The enormous siheyuan at Nos. 27, 30, 32 and 34 were backyards to prince Zeng Ge Lin Qin (1811- 1865), a Mongolian aristocrat who led troops to fight against the Taiping rebellion and foreign invaders. Now the buildings are protected cultural relic units that mostly belong to private families, but the hallway gate at No. 19 and the LüSong Yuan hotel at No. 22 provide a living example of the original style siheyuan and bring countless visitors to the unique lane.
Down a dark hallway
Unaware passersby can easily miss No. 19, as the entrance looks like any other, with just a small note by the entrance informing of the highly unusual "hallway gate" behind it.
The front door opens onto a long, narrow hallway only five meters wide and 100 meters long that leads to a stylish siheyuan door facing Dongmianhua Hutong on its north. Along the path are four courtyards behind tightly locked doors.

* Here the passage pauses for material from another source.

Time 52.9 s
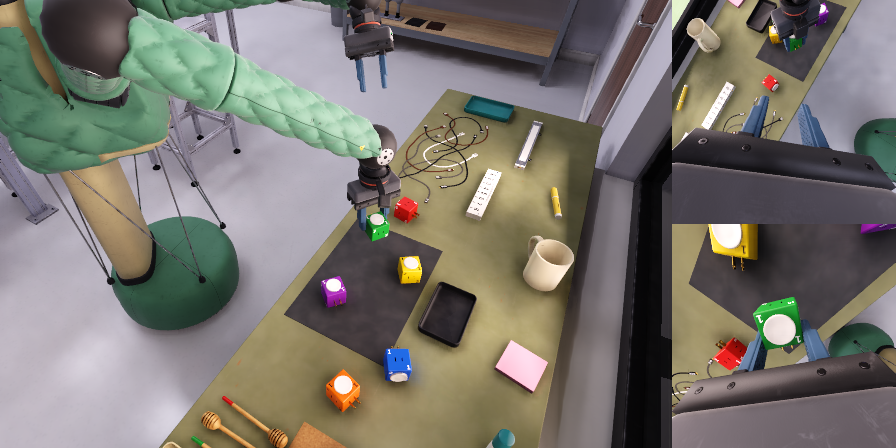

This kind of structure is highly unusual in Beijing, said Gao Wei, the director of the Beijing Traditional Association of Geography and History. "The hallway should be something that only appeared on the historical stage of hutong after 1949, when the local residents built this path for easy access between the two hutong," he said. "Since the former embassy of DPRK (Democratic People's Republic of Korea) settled here once in the 1950s they might be the builder of this easy path." As a person who's been wandering around hutong for years, I was still taken by surprise to encounter this sort of unusual structure.
The oldest siheyuan hotel
The LüSong Yuan hotel at No. 22 was another part of the giant mansion of Prince Zeng, and today it's one of the oldest siheyuan-style hotels in the region. For the siheyuan lovers, here is also one of the few places you could walk in without a man disturbing anyone inside.
The owner of this ostentatious hotel is a man from Hong Kong who perceived the market opportunity of siheyuan hotel more than 20 years ago and settled his business here.
From the former prince's mansion to a luxury international hotel today, it has witnessed a decisive change. "Twenty years ago, when LüSong Yuan hotel was founded here after being a youth hostel, there were no other siheyuan hotel in the region," said Craig T. Y. Law, the hotel manager. "Now they are abundant."
The hotel has also been expanded from just 20 rooms to 58 rooms and about three courtyards today. Over 90 percent of guests here are tourists from around the world who want to stay close to the hutong atmosphere.
"The layout of this hotel was built partially loyal to the original layout," said Law. "Yet on the other hand, like other siheyuan hotels we have small numbers of accommodations, unlike other four-star hotels that are not in hutong region. Because of this, one month room booking in advance is necessary for the guests all time."
History is full of its little ironies. At least it is to Zeng, who spent his life on the battlefield fighting against foreign troops. Never would he know that just about a century later, his own residence would become a place welcoming expats from around the world.